No Brasil, ainda não há uma regulamentação específica para o uso de IA em contextos emocionais ou psicológicos. A regulamentação do uso de IA no Brasil é um tema que está sendo discutido com mais intensidade desde a criação da Estratégia Brasileira para a Transformação Digital (E-Digital). No entanto, especialistas apontam que o uso da IA no cuidado emocional exige uma abordagem mais cuidadosa, envolvendo tanto a proteção dos dados pessoais quanto o risco de dependência e manipulação emocional.

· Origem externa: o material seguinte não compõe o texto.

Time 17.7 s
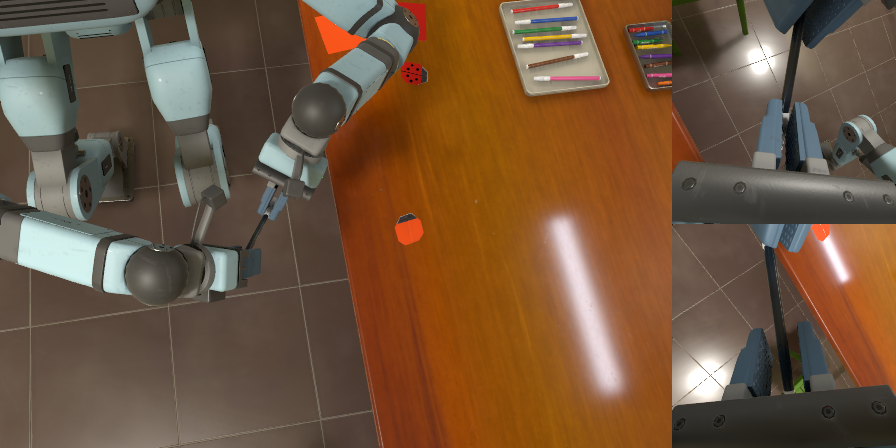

A pró-reitora de Ensino da Universidade Feevale, profa. Dra. Maria Cristina Bohnenberger, entende que cabe à academia discutir o tema e promover uma conscientização a respeito das possibilidades e limitações do uso da IA para o suporte emocional ao mercado, com um olhar atento para a regulamentação do seu uso. “Muito tem se discutido sobre a necessidade da regulamentação para o uso da IA, e para o suporte emocional, não seria diferente. É importante destacar que algumas áreas estão se organizando e, por vezes, construindo mecanismos próprios para evidenciar o seu uso. É um processo que envolve diversos aspectos relacionados ao respeito do ser humano”. 

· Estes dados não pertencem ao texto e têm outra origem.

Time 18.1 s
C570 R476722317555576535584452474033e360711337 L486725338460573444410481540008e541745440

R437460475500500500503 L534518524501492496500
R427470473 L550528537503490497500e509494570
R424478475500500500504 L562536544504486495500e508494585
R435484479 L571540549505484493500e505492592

O futuro da saúde emocional, à medida que a inteligência artificial se torna cada vez mais integrada ao cotidiano, está em construção. Se, por um lado, a tecnologia promete acessibilidade e soluções rápidas, por outro, ela exige um olhar atento para seus limites e as possíveis consequências de sua utilização sem os devidos cuidados. A regulamentação se torna essencial para garantir que, em um mundo cada vez mais conectado, a escuta verdadeira e a ajuda qualificada não sejam substituídas, mas sim complementadas pela tecnologia.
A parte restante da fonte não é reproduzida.